By Ricardo Fuentes
Baltimore Watchdog Staff Writer
“Cannabis year” is the way a popular Maryland state senator describes the more than two dozen marijuana bills circulating through the 2018 Legislature.
And, state Sen. Robert A. Zirkin, a Democrat who represents District 11 in Baltimore County, is sponsoring two of them. Zirkin chairs the Senate Judicial Proceedings committee, which helped legalize medical marijuana in Maryland five years ago. Medical marijuana is known as cannabis when the substance is used as a medicine. The committee also helped decriminalize possession of small amounts of marijuana.
Now, Zirkin is sponsoring bills that would make it harder for police to bring felony charges based on possession. To be charged with a felony, a person would have to possess 1 ounce, instead of the current 10 grams. The other bill would not allow felony charges of possession with intent to distribute for people found with an ounce or less.
Zirkin said police still are charging people with 8 grams of marijuana as distributors because they had the drug in more than one plastic bag.
“Supporting decriminalizing marijuana in states that have not yet done so” is important to Kate Bell, legislative counsel for the Washington-based Marijuana Policy Project.
“It reduces the number of people — disproportionately people of color — who are brought into the criminal justice system for nothing more than using a substance that is safer than alcohol,” Bell said.
Lawmakers soon will decide if they should put marijuana on a ballot for voters to decide in November. The constitutional amendment would let voters decide whether to replace prohibition with a system of regulated sales and taxation. To pass a constitutional amendment, it must be approved by two-thirds of both the House and the Senate and then by the voters. The Governor may not veto it, officials said.
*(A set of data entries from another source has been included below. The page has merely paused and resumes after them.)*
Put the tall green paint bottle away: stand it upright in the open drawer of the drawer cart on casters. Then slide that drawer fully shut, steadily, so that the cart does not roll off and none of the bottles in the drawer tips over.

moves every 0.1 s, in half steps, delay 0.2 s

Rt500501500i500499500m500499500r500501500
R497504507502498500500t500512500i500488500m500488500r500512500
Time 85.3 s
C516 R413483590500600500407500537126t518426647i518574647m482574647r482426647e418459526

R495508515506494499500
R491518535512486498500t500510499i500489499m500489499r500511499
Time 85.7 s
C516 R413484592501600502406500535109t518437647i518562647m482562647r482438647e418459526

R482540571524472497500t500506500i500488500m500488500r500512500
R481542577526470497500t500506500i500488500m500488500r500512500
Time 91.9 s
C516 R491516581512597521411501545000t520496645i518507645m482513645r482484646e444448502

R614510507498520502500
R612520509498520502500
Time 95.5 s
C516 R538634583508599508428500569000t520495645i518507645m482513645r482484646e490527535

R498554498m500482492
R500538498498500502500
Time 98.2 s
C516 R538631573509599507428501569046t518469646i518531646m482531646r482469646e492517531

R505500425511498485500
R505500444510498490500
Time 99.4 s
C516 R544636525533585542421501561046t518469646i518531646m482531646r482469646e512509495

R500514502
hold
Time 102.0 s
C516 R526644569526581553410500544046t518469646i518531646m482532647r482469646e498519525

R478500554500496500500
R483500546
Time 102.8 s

Some Maryland residents and business owners approve of making marijuana recreational too.
“I do think marijuana should be legal for recreational purposes,” said Yves Gomez, a pharmacist intern in a local drug store. “Criminalization of marijuana disproportionately terrorizes black and brown people. In its decriminalization and legalization for recreational purposes, I think that has to be also taken into consideration when allowing folks to create dispensaries. “
Twenty of the state’s 30 licensed dispensaries are currently open in the state. More are in planning and development, but by law there can be no more than two dispensaries in each of the state’s 47 legislative districts.
Bell said the measures “do not address all of the problems caused by prohibition.” To eliminate all of the problems, she said “we must move sales out of the hands of gangs and cartels, which solve disputes with violence, and into the hands of taxed, regulated businesses.
“Unlike criminals, these businesses can be required to check ID, test and label their products, and refrain from using harmful pesticides, “said Bell of the dispensaries.
If legalization is not passed this election year, Bell said her group supports Zirkin’s bills.
In other measures under consideration, possession and home cultivation of a limited amount of marijuana would be legal for people 21 and over. The bill also would require the state to establish regulations and taxation for a legal cannabis market. Another proposal would limit the ways cannabis may be advertised. Driving while under the influence or consuming marijuana will remain illegal, officials said.